Muchos de nosotros hemos escuchado frases como: “Esa persona es extraña”, o “me gustaría ser más normal”, “es que siempre he sido raro”, etc. Pareciera que la normalidad es un lugar seguro, de sujetos predecibles, que están alineados con los patrones que sostienen la mayoría de las personas en un determinado entorno… pero ¿qué pasa cuando ese entorno no es saludable? ¿es bueno ser normal?. Independiente del contexto, aspirar a la normalidad es aspirar a una versión limitada de nosotros mismos, una que se ajusta a las convenciones sociales preestablecidas y que no necesariamente tienen un sentido personal para los individuos que las replican en el presente.

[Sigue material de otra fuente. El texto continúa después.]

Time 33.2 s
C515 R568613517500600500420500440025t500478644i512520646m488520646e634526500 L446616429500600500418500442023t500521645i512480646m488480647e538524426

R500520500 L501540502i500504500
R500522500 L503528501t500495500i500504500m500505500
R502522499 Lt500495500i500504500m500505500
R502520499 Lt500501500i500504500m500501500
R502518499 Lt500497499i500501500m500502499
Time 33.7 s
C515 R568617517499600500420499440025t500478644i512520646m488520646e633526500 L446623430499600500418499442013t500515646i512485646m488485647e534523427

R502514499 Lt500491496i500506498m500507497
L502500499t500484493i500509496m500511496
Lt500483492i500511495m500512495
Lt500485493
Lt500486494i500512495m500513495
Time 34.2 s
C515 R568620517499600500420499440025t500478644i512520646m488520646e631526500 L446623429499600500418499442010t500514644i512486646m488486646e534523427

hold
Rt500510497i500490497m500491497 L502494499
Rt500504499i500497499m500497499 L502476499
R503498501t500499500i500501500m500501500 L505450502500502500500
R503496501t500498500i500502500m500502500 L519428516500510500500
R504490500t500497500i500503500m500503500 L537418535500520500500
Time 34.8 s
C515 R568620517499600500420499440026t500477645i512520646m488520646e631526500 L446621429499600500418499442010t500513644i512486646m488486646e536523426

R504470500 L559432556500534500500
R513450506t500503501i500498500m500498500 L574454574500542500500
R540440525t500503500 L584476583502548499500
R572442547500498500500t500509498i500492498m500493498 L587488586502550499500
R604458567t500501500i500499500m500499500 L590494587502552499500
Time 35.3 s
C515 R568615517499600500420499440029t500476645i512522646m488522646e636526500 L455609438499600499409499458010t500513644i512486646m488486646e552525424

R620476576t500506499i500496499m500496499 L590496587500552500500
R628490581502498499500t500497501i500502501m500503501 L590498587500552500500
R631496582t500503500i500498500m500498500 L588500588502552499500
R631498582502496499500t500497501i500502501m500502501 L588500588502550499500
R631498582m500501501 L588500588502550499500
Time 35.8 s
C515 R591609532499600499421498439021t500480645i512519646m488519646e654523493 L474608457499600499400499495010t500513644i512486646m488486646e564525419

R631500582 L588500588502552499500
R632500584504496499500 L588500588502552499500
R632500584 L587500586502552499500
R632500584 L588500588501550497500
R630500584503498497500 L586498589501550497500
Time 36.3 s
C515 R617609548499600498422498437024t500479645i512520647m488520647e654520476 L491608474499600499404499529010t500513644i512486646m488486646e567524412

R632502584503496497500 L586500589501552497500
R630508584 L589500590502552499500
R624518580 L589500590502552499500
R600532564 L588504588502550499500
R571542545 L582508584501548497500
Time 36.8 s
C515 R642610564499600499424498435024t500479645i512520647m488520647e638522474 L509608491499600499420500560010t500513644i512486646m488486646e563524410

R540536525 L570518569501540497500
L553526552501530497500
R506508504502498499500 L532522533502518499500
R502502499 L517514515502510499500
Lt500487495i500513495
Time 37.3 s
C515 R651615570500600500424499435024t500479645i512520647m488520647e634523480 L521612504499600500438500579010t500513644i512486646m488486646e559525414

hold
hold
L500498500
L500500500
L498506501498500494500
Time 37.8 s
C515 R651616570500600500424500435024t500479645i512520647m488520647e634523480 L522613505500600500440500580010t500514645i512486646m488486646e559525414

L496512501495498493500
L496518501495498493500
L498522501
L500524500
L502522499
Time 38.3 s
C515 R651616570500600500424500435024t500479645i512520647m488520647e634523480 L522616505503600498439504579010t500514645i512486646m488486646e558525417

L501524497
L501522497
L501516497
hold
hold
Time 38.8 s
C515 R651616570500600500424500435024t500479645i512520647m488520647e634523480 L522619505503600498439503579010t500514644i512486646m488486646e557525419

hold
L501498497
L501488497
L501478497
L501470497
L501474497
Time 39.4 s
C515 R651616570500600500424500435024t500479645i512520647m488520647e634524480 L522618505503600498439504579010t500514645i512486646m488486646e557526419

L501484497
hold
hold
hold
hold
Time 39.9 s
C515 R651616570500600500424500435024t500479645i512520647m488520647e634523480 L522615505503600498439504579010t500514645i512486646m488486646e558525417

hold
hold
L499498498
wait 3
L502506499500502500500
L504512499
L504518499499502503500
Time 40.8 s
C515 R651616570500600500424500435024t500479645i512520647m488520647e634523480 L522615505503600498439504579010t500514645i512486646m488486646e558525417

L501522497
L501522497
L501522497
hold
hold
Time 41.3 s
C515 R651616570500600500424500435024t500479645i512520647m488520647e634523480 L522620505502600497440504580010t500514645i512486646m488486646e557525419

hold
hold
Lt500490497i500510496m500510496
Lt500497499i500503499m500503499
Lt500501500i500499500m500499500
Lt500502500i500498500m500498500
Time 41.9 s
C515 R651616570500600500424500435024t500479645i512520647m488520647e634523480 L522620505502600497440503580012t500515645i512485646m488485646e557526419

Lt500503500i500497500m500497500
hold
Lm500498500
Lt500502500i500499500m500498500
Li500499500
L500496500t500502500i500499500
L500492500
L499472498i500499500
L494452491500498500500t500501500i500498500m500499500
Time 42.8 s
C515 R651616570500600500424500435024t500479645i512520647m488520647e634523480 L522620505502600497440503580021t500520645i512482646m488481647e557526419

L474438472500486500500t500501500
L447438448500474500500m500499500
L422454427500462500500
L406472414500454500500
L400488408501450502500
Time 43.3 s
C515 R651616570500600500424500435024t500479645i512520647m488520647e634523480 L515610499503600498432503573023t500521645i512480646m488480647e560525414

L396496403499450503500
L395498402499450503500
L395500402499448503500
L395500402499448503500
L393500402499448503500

Si bien como humanidad tenemos muchos atributos que compartimos entre todos como especie, la maravilla de la creación nos muestra que no hay un individuo que sea exactamente igual a otro, ni física ni psicológicamente, siempre hay un elemento original en cada persona que resulta saludable que sea expresado de manera coherente y respetuosa consigo mismo y su entorno. Hay quienes se distinguen por su estilo, por sus facciones, por sus creencias, por sus comportamientos, etc. Cuando alguien inicia la travesía de explorarse a sí mismo: sus gustos, potencialidades, limitaciones, patrones, etc. inevitablemente llegará un momento en que desafiará “a la norma”. Tal vez comience a convertirse en una persona distinta a la que su entorno esperaba, quizás rompa una tendencia familiar, quizás sus decisiones difieran de la mayoría, o puede ser que se atreva a dar con total honestidad sus puntos de vista en vez de acomodarse para no inquietar.

Dentro de un marco saludable, tornarse rebelde, es condición necesaria para quienes buscan ser plenamente auténticos consigo mismos. Lo que puede traer importantes costos sociales como ganarse un manojo de juicios y críticas externas, pero quienes toman ese paso conscientemente, saben por qué lo están haciendo. Lo hacen por dignificarse a sí mismos, para honrar su camino interior, por desear coherencia para sí y para las generaciones venideras, por creer en un mundo sincero, humano y menos superficial o ligado a las apariencias. En su determinación por ser quien realmente son, no solo es liberador para ellos, sino que estimulan a que quienes les rodean, también se regalen a sí mismos la libertad de expresarse sin temor, dejando de alimentar a sus personajes y optando por nutrir a la persona que honestamente son (con sus luces y sombras). Es un acto de confianza y plenitud, donde pareciera que se puede perder mucho, pero sin duda se gana mucho más; la fuerza interna que cultivan esas personas que toman tal camino, comienza a crecer de manera proporcional a su satisfacción. Recuperan su independencia emocional, pues ya no persiguen la validación ajena ni a una imagen social específica que consagre su éxito. Priorizan su conexión interna, un estado de bienestar que no solo se ve, sino que principalmente se siente. Pues tales individuos saben que a eso vinieron: a sentir la dicha de ser una vida única, original y maravillosa, la dicha de estar plenamente vivos.